Jordan, meanwhile, can’t act her way out of a cotton sack, though Davis is great fun in her breakthrough role, playing it broad, saucy and deceptively complex as a pampered Southern belle. Her character is manipulative and selfish, but there’s a vulnerability and an uncertainty there too, beneath the bluster, that anchors it in the realm of the real. She also gets to say one of the best lines of the decade, so perfectly rendered – and easily lampoonable – that it has transcended the movie: “I’d love to kiss ya, but I just washed ma hair.” Henry B. Walthall (like Barthelmess, a D. W. Griffith alumnus) has a nice bit too as an elder statemen, and I quite like the musicality of the film: Clarence Muse singing slave songs as a blind black picker, a jazz ensemble lighting up a planters’ dance as Barthelmess teaches the moneyed bosses how the proles dance.

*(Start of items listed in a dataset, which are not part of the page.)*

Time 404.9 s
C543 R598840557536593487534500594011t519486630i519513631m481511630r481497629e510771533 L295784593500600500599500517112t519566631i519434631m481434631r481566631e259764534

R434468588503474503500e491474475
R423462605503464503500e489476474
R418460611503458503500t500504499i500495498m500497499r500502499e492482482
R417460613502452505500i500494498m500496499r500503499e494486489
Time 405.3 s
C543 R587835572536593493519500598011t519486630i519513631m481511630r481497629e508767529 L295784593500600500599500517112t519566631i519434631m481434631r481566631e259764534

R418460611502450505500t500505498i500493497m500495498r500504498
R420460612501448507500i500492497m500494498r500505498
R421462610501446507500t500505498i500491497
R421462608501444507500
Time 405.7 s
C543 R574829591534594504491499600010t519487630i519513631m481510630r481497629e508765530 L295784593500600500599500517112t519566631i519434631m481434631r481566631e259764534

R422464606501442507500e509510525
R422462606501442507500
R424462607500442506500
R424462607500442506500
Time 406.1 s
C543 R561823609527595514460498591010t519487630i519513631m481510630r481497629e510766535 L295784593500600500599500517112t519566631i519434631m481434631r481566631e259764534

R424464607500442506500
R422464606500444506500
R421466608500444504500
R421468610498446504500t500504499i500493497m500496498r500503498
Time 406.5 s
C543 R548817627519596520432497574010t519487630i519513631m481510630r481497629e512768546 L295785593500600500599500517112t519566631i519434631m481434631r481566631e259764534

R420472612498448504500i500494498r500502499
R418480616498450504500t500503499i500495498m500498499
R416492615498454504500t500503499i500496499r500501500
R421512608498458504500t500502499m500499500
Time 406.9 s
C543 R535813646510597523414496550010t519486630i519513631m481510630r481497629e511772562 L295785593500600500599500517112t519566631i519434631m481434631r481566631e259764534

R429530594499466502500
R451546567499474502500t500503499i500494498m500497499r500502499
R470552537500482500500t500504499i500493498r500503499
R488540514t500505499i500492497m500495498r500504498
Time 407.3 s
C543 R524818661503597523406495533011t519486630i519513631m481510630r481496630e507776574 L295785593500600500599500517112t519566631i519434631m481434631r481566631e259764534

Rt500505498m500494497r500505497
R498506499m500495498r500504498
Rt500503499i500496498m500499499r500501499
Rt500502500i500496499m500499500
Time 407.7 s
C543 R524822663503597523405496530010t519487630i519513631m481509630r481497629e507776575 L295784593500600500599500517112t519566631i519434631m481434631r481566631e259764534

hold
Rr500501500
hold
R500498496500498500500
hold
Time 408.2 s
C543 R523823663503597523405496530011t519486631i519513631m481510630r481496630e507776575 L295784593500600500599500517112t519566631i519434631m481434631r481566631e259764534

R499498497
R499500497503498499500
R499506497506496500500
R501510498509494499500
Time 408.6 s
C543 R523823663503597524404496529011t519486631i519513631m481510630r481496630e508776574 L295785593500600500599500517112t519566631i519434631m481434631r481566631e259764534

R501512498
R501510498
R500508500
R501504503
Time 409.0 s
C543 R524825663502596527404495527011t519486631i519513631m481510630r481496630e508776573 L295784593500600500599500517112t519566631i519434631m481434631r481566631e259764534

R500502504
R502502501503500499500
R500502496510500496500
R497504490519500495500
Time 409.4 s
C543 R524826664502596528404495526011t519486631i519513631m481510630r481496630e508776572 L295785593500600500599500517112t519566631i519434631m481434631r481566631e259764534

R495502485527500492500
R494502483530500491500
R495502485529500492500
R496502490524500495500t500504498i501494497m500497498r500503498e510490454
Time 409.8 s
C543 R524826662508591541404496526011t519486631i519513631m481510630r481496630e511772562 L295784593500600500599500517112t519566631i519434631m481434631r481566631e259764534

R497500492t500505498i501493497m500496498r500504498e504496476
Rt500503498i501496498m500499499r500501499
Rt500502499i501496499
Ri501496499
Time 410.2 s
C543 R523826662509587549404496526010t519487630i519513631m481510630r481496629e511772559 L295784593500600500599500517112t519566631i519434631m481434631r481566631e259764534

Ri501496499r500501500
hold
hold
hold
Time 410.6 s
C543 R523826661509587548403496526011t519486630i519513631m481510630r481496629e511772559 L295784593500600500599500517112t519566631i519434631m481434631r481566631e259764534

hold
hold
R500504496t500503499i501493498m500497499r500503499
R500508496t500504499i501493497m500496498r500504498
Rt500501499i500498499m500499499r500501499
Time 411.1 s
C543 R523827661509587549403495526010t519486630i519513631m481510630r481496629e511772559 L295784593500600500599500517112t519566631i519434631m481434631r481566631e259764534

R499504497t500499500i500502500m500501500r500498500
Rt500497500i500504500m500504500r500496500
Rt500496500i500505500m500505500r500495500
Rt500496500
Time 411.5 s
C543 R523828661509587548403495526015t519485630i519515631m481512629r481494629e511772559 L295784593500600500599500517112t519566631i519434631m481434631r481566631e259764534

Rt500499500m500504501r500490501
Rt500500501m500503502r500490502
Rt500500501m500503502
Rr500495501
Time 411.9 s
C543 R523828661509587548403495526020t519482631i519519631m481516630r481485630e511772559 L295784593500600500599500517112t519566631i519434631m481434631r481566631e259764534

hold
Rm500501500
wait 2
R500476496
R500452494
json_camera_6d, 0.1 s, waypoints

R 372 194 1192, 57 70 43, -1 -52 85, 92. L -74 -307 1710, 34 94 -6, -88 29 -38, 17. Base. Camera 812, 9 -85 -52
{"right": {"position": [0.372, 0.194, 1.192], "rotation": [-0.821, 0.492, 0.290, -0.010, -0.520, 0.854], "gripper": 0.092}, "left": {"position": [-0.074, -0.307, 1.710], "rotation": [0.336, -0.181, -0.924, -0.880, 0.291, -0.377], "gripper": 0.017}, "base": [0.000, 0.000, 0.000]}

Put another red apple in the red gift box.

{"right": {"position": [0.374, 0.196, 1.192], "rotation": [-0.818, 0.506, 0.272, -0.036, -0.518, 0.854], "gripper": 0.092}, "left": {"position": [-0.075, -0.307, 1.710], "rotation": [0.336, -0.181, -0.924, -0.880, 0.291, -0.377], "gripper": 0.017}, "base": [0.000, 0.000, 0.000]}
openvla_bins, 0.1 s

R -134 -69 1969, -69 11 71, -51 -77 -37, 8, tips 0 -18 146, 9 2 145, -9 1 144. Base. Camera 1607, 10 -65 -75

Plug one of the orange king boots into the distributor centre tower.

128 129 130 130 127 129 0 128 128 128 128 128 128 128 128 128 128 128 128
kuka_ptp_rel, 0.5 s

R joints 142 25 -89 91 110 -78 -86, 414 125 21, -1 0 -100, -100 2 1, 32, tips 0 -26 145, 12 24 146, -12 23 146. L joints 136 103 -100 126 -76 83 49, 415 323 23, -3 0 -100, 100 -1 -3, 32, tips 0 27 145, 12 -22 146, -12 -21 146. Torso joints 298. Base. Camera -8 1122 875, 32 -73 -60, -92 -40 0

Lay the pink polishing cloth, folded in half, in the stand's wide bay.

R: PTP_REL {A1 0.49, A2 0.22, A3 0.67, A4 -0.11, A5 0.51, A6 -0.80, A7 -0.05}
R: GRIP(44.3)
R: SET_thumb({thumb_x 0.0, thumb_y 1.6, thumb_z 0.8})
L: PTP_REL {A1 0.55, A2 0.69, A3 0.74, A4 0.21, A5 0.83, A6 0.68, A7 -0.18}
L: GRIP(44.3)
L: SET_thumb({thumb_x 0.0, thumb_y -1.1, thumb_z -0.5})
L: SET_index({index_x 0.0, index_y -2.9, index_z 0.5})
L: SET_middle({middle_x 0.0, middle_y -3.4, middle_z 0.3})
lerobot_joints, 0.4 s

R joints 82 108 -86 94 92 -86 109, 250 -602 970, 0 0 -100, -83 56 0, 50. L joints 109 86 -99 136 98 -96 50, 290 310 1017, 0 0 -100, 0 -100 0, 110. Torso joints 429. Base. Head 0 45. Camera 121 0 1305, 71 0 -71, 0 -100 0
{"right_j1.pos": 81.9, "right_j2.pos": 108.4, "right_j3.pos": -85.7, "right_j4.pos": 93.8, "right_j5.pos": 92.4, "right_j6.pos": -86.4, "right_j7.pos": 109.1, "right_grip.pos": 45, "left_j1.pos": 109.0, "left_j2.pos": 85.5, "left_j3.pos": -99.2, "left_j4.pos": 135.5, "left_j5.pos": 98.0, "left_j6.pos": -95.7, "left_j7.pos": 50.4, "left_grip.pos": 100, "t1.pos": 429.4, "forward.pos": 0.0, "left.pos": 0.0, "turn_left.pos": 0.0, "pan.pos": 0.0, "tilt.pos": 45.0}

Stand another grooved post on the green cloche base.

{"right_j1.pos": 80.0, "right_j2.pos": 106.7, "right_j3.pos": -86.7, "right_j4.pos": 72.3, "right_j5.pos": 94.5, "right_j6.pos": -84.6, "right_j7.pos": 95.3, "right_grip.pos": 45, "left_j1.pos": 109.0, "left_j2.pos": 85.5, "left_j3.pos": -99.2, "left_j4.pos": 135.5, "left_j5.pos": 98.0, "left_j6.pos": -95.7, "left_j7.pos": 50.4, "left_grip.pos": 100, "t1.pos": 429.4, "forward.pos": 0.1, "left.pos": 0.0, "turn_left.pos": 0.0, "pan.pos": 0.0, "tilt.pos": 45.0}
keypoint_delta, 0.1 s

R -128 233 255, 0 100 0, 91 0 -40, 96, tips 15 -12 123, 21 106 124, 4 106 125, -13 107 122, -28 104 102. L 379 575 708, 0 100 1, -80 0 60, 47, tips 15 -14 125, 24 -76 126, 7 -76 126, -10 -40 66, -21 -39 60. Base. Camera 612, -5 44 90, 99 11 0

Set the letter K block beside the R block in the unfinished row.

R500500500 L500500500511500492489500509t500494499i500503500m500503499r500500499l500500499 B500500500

The script, though, is too simplistic and hedged by timorousness to really score, and the technical limitations of 1932 make its fusing of exteriors and studio footage a little embarrassing (Tarzan, the Ape Man had similar problems with back projection the same year). Cabin in the Cotton is entertaining enough, and worth it for Bette completists and pre-Code nerds (hello, my people), but it’s not actually that, like, good. (2)

***



The LEGO Batman Movie (Chris McKay, 2017) – The Hellzapoppin' of superhero movies, its anarchic imagination throwing everything from dance numbers to Voldemort to a 'Bruce Wayne is a wanker' gag at us.

The density and hit-rate of its jokes is pretty incredible, as is the conception of Bats (perfectly-voiced by Will Arnett) as a conceited, showboating and commitment-phobic loser whose neuroses prevent him from being very good at his job. It can't quite maintain the momentum of its astonishing opening half-hour ("Yeah, as long as they're best friends"), which even makes the logos funny, but then neither could Hellzapoppin' – and it's just such good fun.

I think LEGO could have made as much money putting out safe, less clever, less original movies. It gives me a bit of faith in the world that they didn't. (3)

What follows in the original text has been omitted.